The vanadium comes from the original oil source rock, so there’s quite a range in vanadium content around the world. Heavy oils, like the tars in Venezuela, hold more than fluid oils like those in Saudi Arabia. This has more or less been known since at least the 1920s, and today the vanadium and other metal contents of oils are being used to characterize the original source rocks even when those source rocks no longer exist or are no longer what they once were.

The United States has had no mine production of vanadium since 2013 and even then we were 94% dependent on imports. Today 100% of our vanadium is imported, and we also produce some vanadium from imported crude oil and ash. More than 90% of the world’s vanadium is mined in China, Russia, and South Africa, although the US imports much of what it needs from the Czech Republic and Canada as well as Russia. We also imported enough ash and refining residues to account for 9000 tons of vanadium in 2015, mostly going as I said to making steel alloys. A new emerging use is in high-capacity storage batteries, where vanadium compounds make the electrolyte. These batteries have potential uses for renewable energies such as wind and solar power, and although in 2015 and 2016 several companies were working on prototype designs, they’re still pretty expensive batteries.

Way back in 1971 when I was a teaching assistant for the Indiana University Geologic Field Station, on one mapping project we went to the Mayflower gold mine south of Whitehall, Montana. I collected a bunch of rocks with interesting looking sparkly crystals – some of which I’ve only recently gotten around to really studying. I gave a talk at the 2017 MontanaBureau of Mines and Geology Mineral Symposium on minerals from there that turned out to be vanadium-bearing, including vanadinite, although it’s probably an arsenic-rich variety, and stranger minerals like descloizite, a lead-zinc vanadate, tangeite, calcium-copper vanadate, and some others. I even think there are some tiny bits of roscoelite, the vanadium mica named for the chemist who first prepared vanadium metal.  

Even more exciting for me are some tiny, millimeter-sized red-orange crystals in the specimens I found at the Mayflower Mine.

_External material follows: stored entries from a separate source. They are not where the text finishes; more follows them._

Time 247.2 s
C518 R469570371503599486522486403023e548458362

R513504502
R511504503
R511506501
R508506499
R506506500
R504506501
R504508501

All I knew for a long time was that I couldn’t figure out what they were. By looking at their crystal shapes and properties, I narrowed it down to two very strange and very rare minerals – gottlobite, a calcium-magnesium vanadate, and calderónite, a lead-iron vanadate. Both of these minerals are so obscure I didn’t really seriously imagine I had actually collected one of them. But, thanks to an analysis by Stan Korzeb, the economic geologist at the Montana Bureau of Mines and Geology, it turned out that I did indeed find calderónite, 32 years before it was described as a new mineral in 2003. Stan’s analysis in January 2018 used EDX, or energy-dispersive x-ray spectroscopy, a technique that gives not only the elements present in a mineral, but their relative proportions, which allowed Stan to calculate the chemical formula. The lead-iron vanadate calderónite he found is intergrown with descloizite, a lead-zinc vanadate. This probably indicates changing iron-zinc concentrations in the fluids that precipitated the minerals. This represents just the 11th documented calderónite occurrence in the United States and the second in Montana. Stan identified the first in Montana in the fall of 2017.

It’s an obscure mineral, and the crystals are tiny, but it made this mineral collector’s day.